If that is the case, Prince Akishino's public statement in November 2018—that the Daijosai should be conducted as a private ritual of the Imperial Family without using national funds—should have been an incredible bombshell for the right-wing camp. If one considers that the Imperial Family itself expressed an intention to share the fate of post-war democracy and actively block the path to restoration, it strikes at the very foundation of modern Japanese nationalism, the Emperor, and religion. This, too, could have manifested as a massive uproar in this country, like poking a hornet's nest.
But what is the reality? Not a single thing that could be called a national debate was aroused. Whether the Daijosai is funded privately or by the state—an issue so significant it might make Yukio Mishima commit seppuku again—no longer draws much interest in this country.
Did Japan shift to the right during the Heisei era? According to the traditional meaning, not at all. Post-war Japanese right-wing sentiment was rooted in regret and resentment over the defeat in the war. The Northern Territories were seized in the chaos of defeat, and the Emperor was downgraded from a god to a human. The post-war right wing could not have existed without the bitterness born from that defeat.
However, in the end, that is a matter of generations. A person who was 20 years old in 1945 would be 94 in 2019. It is no exaggeration to say that the post-war right wing declined and perished during the Heisei period.

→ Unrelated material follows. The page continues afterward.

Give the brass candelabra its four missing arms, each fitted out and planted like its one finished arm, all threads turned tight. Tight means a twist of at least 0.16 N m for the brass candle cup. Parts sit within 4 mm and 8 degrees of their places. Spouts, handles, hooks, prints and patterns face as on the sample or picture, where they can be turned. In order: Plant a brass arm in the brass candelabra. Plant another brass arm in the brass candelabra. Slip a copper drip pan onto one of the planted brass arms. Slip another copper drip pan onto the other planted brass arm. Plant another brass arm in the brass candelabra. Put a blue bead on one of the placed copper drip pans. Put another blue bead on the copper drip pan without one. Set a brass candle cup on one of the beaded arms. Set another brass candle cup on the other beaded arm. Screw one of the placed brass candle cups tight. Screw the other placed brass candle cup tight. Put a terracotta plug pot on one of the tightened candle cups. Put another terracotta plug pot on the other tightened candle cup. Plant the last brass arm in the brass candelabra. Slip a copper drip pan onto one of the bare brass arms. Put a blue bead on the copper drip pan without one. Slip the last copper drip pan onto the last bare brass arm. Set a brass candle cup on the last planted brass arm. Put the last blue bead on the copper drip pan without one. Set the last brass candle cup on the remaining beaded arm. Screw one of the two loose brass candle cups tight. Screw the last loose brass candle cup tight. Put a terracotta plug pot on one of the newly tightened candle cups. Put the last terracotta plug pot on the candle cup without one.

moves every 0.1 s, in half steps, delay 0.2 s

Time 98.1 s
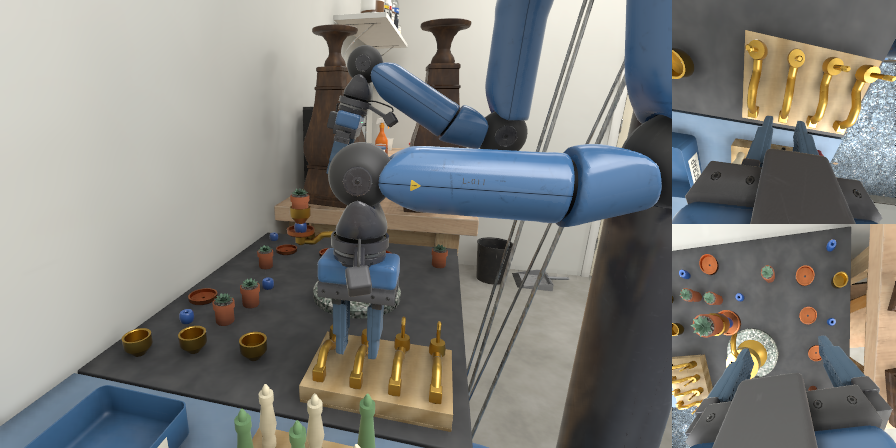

In its place, Heisei gave birth to a new right wing. Instead of repenting for the defeat, people who feel nostalgia for the robust Japan of the high-growth period and expect our country to maintain a strong presence today became the right wing of Heisei. Their interest is not in the historical circumstances surrounding the Northern Territories or the Emperor as a living god, but rather an admiration for the performance of leaders who claim they will stand up to the world and take back a strong Japan today. It is an expectation for the Olympics and World Expos that allow them to reminisce about and vicariously experience the miraculous prosperity of post-war Japan.
Rather than saying Japan shifted to the right during Heisei, it is more accurate to say that a change in generations occurred, and the concept of the "right wing" was transformed.
The defeat in the war has become a distant memory.
*Affiliations and titles are as of the time this magazine was published.